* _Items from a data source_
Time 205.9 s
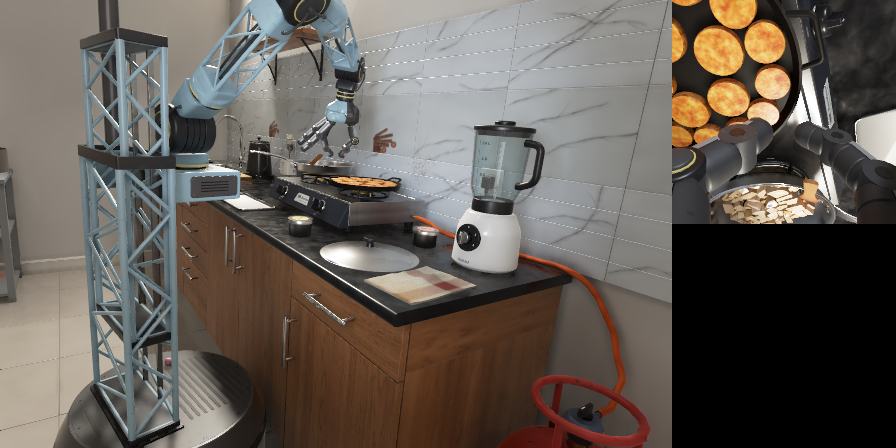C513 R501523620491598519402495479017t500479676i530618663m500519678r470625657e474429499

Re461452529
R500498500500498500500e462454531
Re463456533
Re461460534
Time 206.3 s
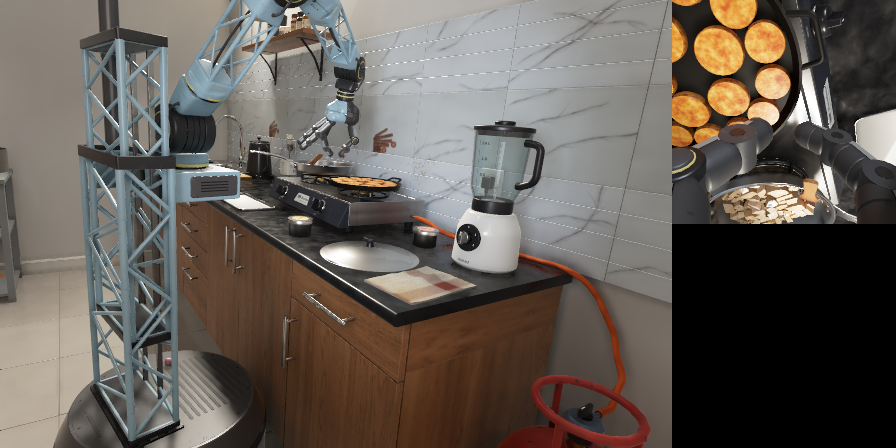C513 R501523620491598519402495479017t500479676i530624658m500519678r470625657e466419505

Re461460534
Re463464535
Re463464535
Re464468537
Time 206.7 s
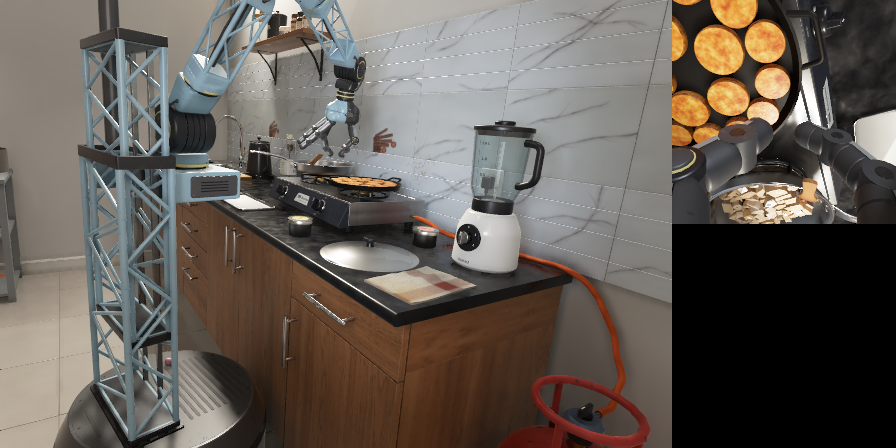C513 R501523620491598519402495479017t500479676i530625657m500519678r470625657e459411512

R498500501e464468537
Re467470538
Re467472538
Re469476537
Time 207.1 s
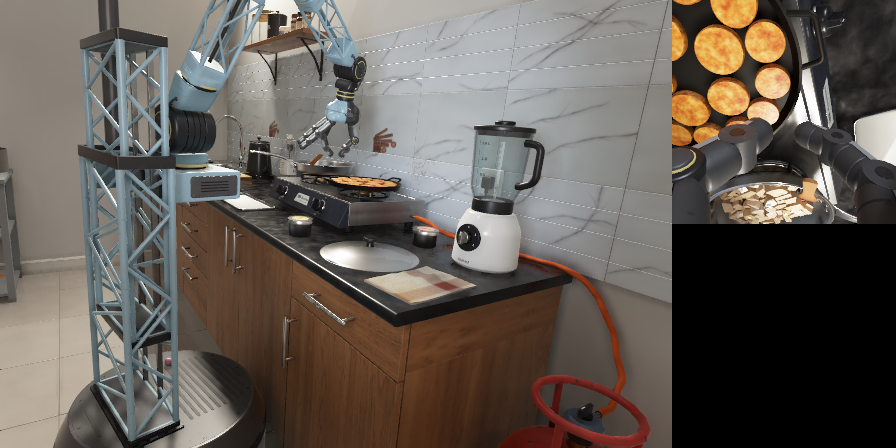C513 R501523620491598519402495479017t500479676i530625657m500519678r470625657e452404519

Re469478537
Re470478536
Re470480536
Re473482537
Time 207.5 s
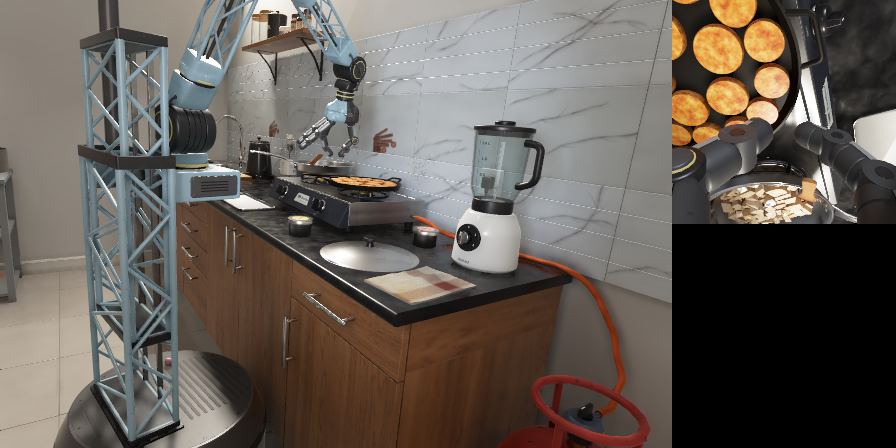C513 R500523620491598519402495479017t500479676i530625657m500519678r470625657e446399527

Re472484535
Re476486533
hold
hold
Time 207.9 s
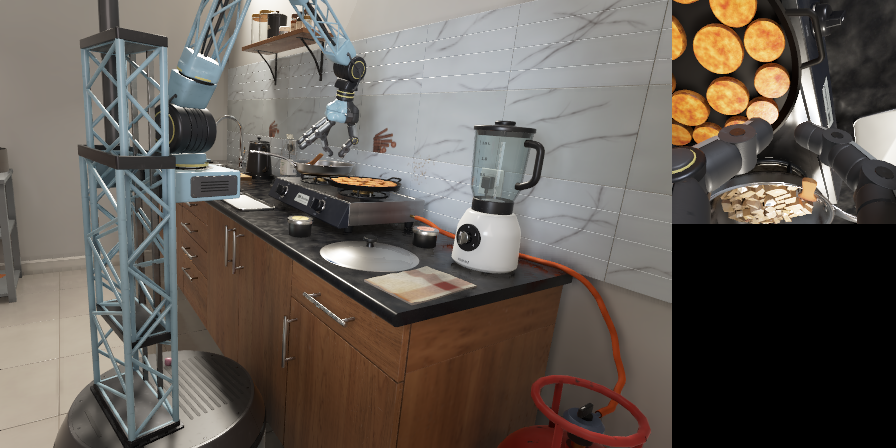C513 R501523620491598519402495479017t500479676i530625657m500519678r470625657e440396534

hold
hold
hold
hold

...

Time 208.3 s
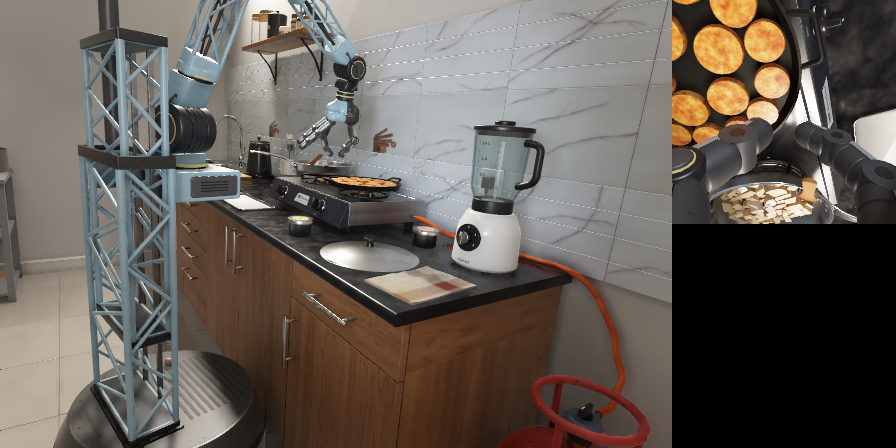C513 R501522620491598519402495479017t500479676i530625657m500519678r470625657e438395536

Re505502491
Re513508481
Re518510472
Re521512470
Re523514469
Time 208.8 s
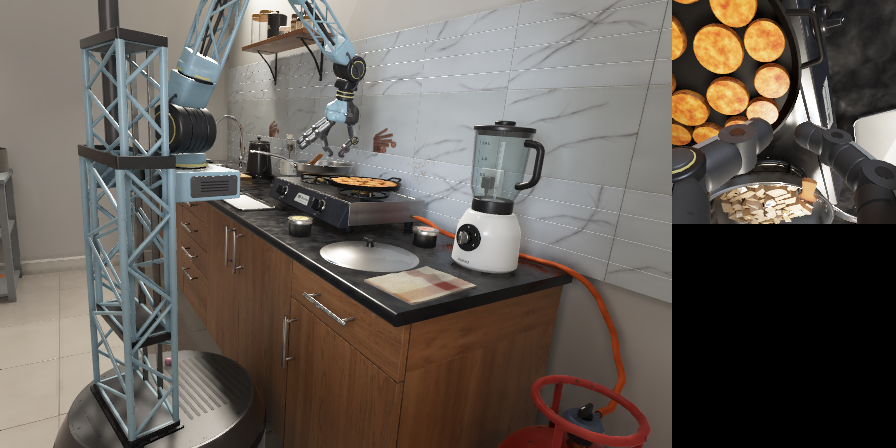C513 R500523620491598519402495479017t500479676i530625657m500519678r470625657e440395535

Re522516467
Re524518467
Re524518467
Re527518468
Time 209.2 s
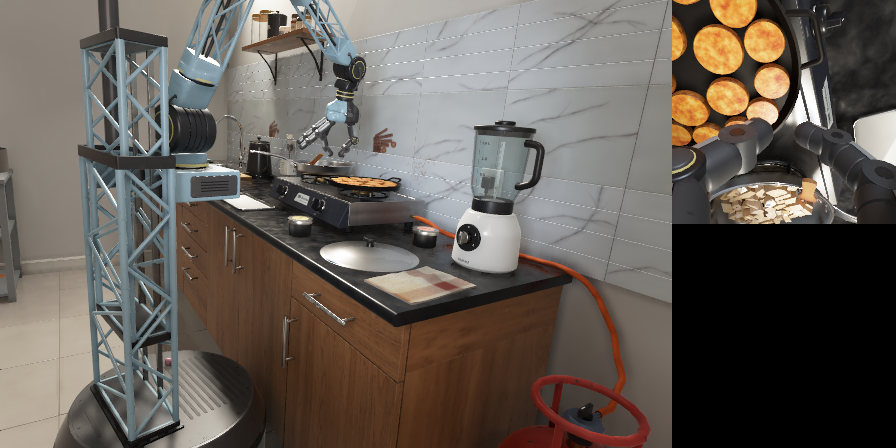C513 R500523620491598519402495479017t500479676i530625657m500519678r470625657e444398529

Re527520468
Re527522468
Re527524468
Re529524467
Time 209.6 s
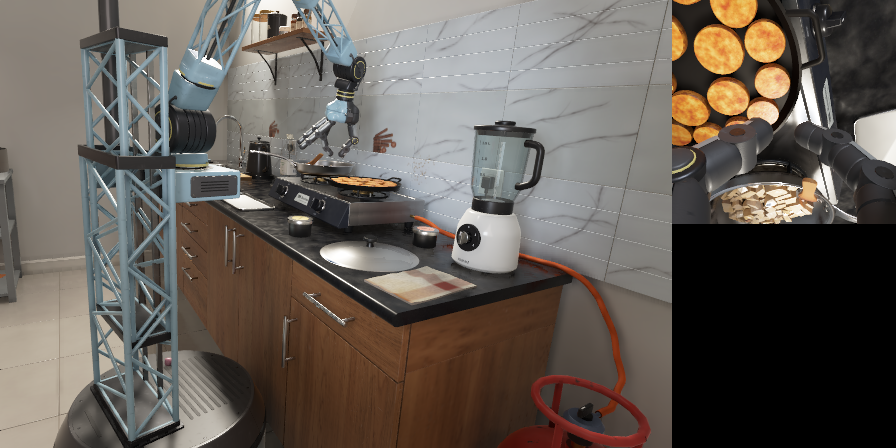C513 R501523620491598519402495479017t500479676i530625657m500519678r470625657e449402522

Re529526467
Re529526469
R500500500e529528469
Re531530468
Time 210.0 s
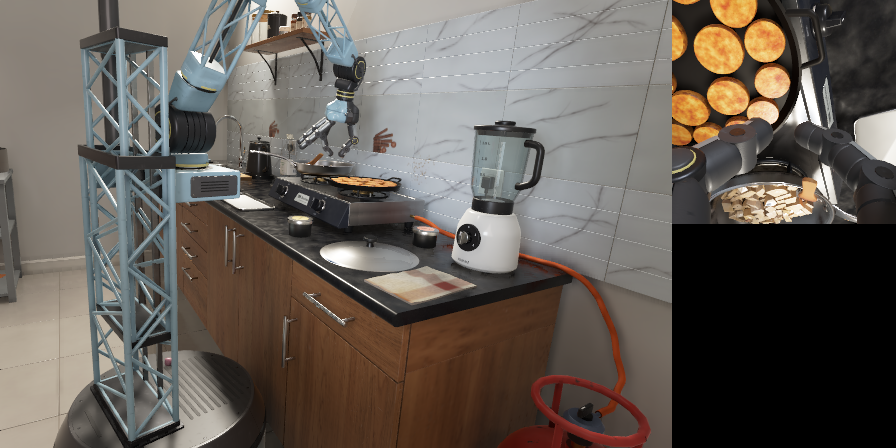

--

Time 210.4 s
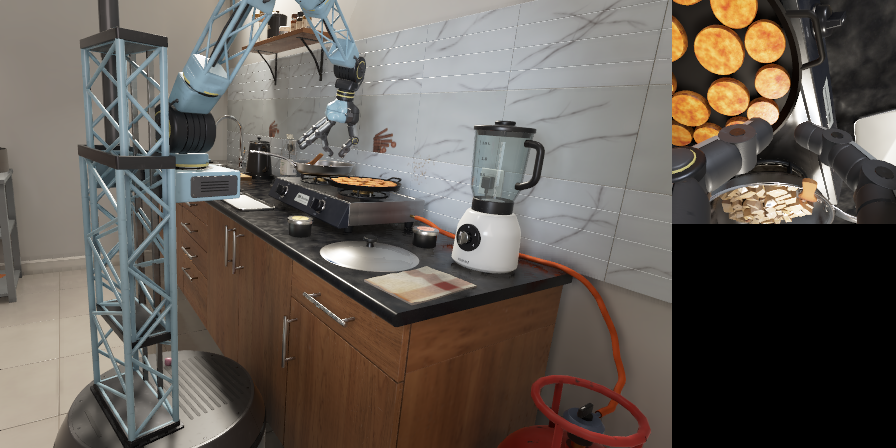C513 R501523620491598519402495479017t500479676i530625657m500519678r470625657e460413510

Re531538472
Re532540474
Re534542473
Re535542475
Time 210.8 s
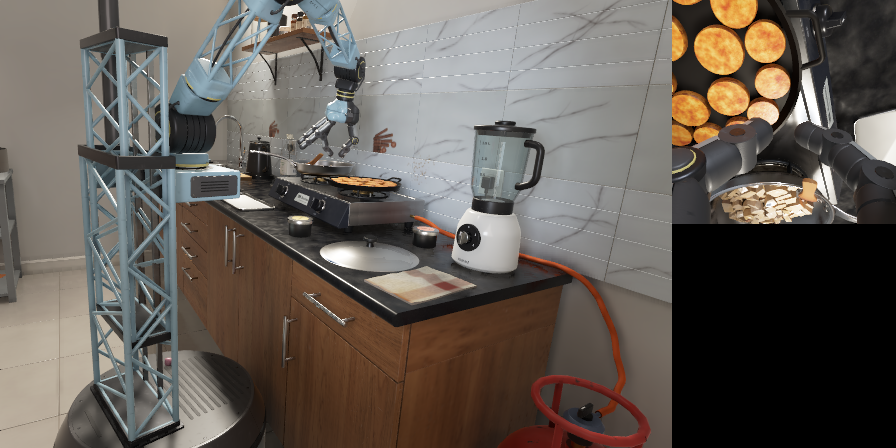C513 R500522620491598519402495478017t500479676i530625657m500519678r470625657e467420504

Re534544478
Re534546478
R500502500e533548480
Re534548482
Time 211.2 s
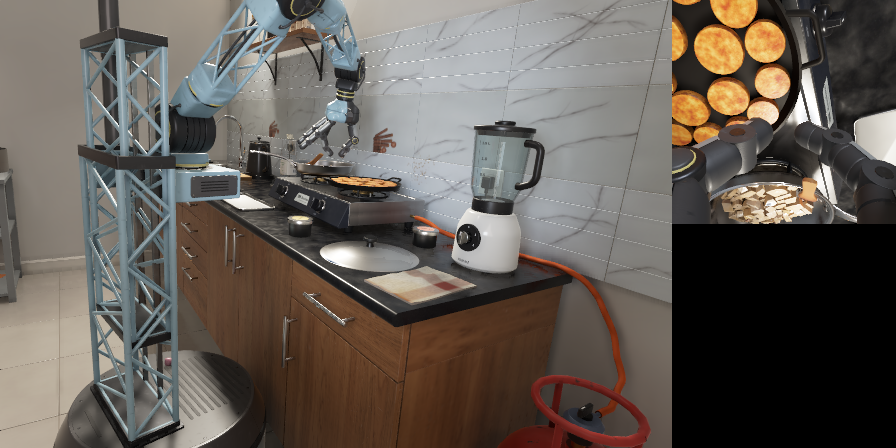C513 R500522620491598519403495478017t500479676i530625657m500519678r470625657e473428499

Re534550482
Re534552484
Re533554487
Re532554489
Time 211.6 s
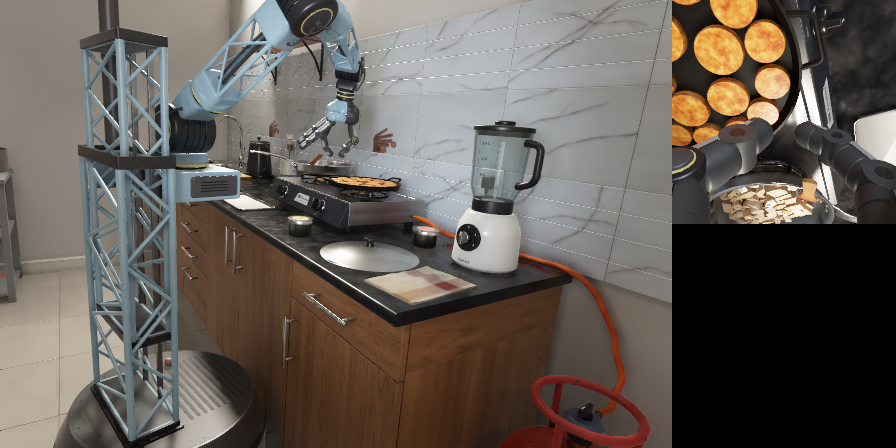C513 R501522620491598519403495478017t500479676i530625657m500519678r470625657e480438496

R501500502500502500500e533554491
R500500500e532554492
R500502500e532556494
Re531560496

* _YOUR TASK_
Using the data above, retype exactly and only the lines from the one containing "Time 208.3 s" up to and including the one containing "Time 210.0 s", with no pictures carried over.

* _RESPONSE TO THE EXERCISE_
Time 208.3 s
C513 R501522620491598519402495479017t500479676i530625657m500519678r470625657e438395536

Re505502491
Re513508481
Re518510472
Re521512470
Re523514469
Time 208.8 s
C513 R500523620491598519402495479017t500479676i530625657m500519678r470625657e440395535

Re522516467
Re524518467
Re524518467
Re527518468
Time 209.2 s
C513 R500523620491598519402495479017t500479676i530625657m500519678r470625657e444398529

Re527520468
Re527522468
Re527524468
Re529524467
Time 209.6 s
C513 R501523620491598519402495479017t500479676i530625657m500519678r470625657e449402522

Re529526467
Re529526469
R500500500e529528469
Re531530468
Time 210.0 s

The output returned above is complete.